As phones have transitioned to smart phones, our personal technology has graduated from conduits between people to a more sophisticated breed that allows for – even invites – direct control. In tandem, people are getting rid of voicemail, making fewer phone calls, and texting more. In one vein, this seems like a more truncated, efficient behavior, but it also implies greater intimacy with the device.
We’re also growing to expect the similar level of control we have over our phones to expand to the devices of our environment. The “smart home” and “connected” objects are commanded with our phones for the time being. Contrary to the shift in phone use, control of these devices that is buried in a growing library of apps is not efficient.
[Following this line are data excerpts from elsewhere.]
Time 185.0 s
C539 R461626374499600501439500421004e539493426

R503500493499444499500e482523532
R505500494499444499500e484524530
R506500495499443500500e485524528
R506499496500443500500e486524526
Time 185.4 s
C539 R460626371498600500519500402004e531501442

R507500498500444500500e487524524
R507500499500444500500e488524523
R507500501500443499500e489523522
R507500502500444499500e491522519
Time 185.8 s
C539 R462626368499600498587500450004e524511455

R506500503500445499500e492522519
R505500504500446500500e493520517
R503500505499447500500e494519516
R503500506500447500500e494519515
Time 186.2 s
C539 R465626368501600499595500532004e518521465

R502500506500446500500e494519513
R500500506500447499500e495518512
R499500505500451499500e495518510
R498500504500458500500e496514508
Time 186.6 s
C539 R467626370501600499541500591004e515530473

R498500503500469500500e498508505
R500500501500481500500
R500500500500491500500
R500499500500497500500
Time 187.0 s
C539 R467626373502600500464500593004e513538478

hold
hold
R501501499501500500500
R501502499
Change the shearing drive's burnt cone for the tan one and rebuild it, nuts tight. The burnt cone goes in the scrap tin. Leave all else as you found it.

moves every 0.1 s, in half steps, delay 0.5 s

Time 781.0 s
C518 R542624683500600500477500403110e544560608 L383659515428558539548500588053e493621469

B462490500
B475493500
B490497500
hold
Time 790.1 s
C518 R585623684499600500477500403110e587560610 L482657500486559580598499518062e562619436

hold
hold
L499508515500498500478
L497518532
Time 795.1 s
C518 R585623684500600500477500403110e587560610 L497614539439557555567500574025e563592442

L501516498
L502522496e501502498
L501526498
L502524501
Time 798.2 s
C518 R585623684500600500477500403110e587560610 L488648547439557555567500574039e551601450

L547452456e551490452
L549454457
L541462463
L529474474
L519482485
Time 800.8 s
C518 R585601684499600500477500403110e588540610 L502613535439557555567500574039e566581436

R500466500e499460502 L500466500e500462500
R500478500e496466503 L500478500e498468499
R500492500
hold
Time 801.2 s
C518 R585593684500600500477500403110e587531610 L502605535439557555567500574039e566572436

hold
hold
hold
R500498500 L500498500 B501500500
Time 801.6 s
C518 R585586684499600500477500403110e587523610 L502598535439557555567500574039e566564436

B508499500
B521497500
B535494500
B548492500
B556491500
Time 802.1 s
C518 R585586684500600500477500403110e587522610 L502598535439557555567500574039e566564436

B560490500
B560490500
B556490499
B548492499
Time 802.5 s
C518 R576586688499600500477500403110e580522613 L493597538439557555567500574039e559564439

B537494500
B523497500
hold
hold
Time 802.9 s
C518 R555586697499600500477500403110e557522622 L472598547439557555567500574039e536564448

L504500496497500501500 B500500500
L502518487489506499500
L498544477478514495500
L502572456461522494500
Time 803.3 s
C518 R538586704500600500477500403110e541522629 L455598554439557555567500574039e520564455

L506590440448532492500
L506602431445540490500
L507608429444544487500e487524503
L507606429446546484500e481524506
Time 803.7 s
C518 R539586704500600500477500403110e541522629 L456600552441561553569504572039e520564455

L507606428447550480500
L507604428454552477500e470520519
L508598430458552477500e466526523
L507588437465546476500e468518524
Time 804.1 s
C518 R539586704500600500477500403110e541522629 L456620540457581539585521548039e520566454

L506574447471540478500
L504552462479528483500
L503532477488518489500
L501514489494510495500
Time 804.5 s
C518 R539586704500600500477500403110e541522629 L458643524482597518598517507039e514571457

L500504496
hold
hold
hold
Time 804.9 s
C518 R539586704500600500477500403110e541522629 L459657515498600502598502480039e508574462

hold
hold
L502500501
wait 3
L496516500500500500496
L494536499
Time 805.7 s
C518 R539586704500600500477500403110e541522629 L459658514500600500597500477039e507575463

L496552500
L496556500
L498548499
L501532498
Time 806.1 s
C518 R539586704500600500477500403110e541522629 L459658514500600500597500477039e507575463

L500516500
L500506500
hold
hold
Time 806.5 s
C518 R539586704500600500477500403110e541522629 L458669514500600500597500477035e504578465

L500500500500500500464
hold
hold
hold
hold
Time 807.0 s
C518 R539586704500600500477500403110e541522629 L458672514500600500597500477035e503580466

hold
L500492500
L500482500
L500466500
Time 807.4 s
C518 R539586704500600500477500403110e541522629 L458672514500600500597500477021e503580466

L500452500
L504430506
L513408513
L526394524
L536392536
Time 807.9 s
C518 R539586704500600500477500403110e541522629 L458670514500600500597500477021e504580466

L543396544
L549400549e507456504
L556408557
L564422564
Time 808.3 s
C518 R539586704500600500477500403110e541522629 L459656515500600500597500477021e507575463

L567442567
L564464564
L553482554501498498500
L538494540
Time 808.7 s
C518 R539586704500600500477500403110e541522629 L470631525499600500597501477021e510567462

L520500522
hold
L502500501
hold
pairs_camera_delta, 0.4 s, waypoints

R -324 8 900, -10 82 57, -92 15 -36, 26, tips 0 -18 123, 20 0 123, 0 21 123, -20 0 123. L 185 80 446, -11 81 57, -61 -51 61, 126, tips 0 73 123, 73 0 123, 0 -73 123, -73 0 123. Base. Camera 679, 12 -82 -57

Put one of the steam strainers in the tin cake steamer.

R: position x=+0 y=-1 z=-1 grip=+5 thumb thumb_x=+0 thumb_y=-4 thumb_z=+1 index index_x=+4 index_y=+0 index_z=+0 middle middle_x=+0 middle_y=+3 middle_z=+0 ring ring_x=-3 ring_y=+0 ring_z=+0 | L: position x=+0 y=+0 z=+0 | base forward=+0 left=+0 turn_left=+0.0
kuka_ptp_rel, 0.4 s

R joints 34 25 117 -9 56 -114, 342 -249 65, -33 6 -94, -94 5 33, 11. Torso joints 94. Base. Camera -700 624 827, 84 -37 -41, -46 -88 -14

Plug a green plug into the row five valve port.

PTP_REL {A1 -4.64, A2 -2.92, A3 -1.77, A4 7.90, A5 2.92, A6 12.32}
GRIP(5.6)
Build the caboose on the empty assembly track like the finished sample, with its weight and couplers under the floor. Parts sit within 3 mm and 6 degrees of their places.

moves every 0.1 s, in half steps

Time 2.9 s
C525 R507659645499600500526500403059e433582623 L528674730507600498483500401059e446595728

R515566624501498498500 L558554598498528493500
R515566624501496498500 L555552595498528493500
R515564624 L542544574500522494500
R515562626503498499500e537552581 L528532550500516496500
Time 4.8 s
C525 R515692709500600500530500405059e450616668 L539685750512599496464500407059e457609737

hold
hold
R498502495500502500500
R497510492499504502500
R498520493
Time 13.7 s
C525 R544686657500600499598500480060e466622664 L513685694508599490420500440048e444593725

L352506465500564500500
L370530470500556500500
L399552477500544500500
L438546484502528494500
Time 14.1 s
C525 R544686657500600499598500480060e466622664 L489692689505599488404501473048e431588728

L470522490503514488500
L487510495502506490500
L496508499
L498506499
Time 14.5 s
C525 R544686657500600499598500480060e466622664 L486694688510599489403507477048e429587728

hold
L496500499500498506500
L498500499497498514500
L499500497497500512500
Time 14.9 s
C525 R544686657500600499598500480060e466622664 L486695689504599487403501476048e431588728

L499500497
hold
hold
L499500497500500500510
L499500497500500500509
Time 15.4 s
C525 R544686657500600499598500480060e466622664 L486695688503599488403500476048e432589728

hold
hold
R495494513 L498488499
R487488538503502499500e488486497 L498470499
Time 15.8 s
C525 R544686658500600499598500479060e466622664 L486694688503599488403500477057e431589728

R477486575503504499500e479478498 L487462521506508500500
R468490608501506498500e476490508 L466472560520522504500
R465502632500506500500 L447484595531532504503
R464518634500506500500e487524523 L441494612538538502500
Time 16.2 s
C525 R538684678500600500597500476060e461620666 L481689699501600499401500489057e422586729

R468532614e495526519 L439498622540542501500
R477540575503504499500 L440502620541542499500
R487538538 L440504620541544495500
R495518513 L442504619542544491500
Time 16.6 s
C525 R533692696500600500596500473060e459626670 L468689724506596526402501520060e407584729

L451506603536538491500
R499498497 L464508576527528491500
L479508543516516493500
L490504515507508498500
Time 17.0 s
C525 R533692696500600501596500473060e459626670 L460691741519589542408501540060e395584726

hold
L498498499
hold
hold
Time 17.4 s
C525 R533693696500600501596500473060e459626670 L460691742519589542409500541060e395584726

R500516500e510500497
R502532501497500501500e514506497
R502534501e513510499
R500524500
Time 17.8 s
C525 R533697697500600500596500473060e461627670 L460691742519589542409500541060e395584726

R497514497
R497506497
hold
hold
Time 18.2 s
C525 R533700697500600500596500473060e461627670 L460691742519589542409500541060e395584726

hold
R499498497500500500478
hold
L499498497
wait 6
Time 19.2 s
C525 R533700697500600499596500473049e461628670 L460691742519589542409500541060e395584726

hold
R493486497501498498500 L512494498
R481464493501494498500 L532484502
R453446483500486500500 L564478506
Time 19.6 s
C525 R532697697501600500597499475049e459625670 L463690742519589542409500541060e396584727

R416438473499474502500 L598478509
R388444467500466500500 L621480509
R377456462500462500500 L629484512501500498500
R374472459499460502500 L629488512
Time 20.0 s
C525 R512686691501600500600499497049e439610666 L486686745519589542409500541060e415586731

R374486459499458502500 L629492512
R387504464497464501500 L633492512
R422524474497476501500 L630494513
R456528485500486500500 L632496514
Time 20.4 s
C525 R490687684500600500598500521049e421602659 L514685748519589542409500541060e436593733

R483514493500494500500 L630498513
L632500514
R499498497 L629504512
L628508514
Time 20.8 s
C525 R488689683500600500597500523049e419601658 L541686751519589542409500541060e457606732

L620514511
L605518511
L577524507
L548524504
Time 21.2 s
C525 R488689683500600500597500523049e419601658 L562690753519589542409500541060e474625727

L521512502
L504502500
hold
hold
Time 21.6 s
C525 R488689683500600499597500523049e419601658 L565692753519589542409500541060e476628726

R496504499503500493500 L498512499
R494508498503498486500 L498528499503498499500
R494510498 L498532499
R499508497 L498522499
The technological response to surfacing quick control over these smart objects is the use of voice interfaces. The Xbox’s Kinect allows for voice control of your Xbox apps and access to media. The Xfinity remote control makes “change the channel to HBO” possible. Apple’s Siri, Microsoft’s Cortana, Amazon’s Alexa, and the Google Now services are all serious attempts at broadening voice control to access many services.
While speech-to-text recognition has largely improved, the voice controlled services themselves still lack in the sophistication that people presume exists when communicating through a nuanced medium as speech. Even if this level of sophistication is attained, and the services understand and respond exactly as we expect them to, the challenge of intimacy remains.
When common interaction with phones shifted from calls to text as the interfaces allowed more direct (read: intimate) control, we’ve created this controversial-yet-accepted balance of interacting with people directly and multitasking with our pocket computers. Voice interaction necessitates a more public display of that human computer interaction. One that is so uncomfortable, directly inhibits its use. Think of the times you have used your voice input on a phone: public settings, private settings with people around, or solitary settings?
Although we may not be able to out-design social mores, we can take the first challenge—that of accuracy, intuitive use, and predictable outcome—to the whiteboard and to the APIs.